Significance of IGFBP-4 in the Development of Fetal Growth Restriction

Abstract

Fetal growth restriction (FGR) is a leading cause of perinatal mortality and morbidity. Animal studies suggest dysregulation of IGF-binding protein (IGFBP)-4 is significant in the development of FGR, although human data are lacking. We postulated that IGFBP-4 is expressed at the maternal fetal interface and plays a role in regulating IGF bioavailability. Thus, maternal serum levels of IGFBP-4 may be associated with complications of abnormal placental growth and development including FGR. Circulating levels of IGFBP-4 and its protease, pregnancy-associated plasma protein-A (PAPP-A), were examined in healthy pregnancies. Their expression in villi and bed as possible sources of the circulating products were examined by immunohistochemistry. From the large Ottawa and Kingston (OaK) Birth Cohort, a nested case-control study was conducted to examine circulating levels of IGBP-4, PAPP-A, IGF-I, and IGF-II by Western blot in early gestation in 36 women who went on to develop FGR and 36 controls having normal-weight babies. IGFBP-4 was elevated in early pregnancy compared with nonpregnant women and women in later pregnancy, consistent with the presence of abundant extravillous trophoblasts and decidual cells that highly expressed IGFBP-4. High expression of PAPP-A was observed in extravillous trophoblasts and decidual cells in early pregnancy but hardly detectable in the circulation at this time, suggesting maternal circulating PAPP-A originates more likely from syncytiotrophoblasts.
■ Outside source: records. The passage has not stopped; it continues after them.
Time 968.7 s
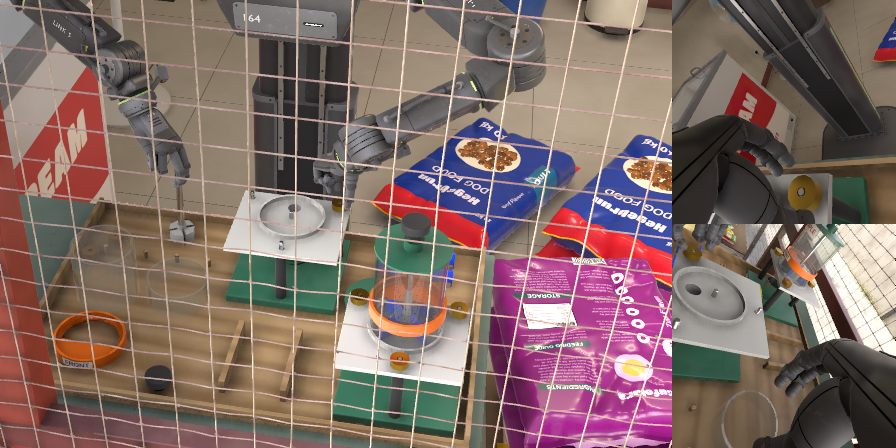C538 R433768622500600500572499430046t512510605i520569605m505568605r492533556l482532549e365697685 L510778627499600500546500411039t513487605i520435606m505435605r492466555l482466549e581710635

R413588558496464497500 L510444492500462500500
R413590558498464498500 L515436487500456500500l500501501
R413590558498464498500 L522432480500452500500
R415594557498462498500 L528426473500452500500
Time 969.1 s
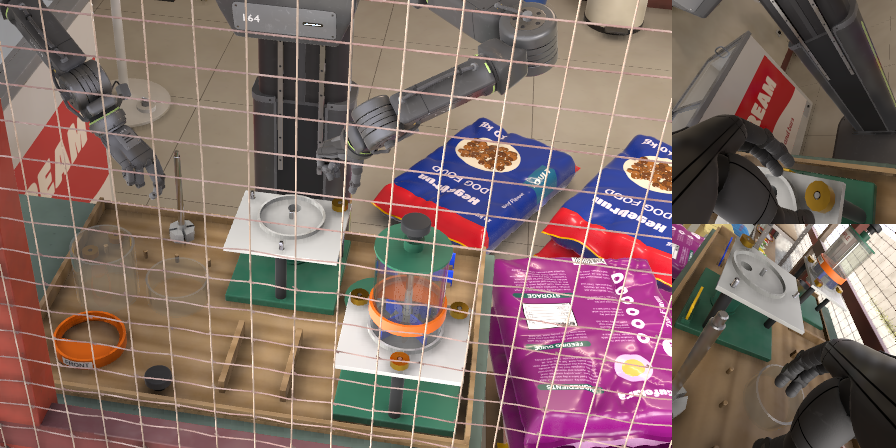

Increased IGFBP-4 in the maternal circulation in early pregnancy was associated with the development of FGR [0.48 (0.28-0.74) in control vs. 1.22 (0.66-1.65) in FGR; odds ratio = 22 (95% confidence interval = 2.7-181)]. No difference was observed in circulating PAPP-A, IGF-I and IGF-II in the FGR vs. control group. Our findings support the role of IGFBP-4 in regulating IGF bioavailability and provide new clues for the prevention and treatment of FGR, raising the possibility of clinical use of IGFBP-4 as an early biomarker for this condition.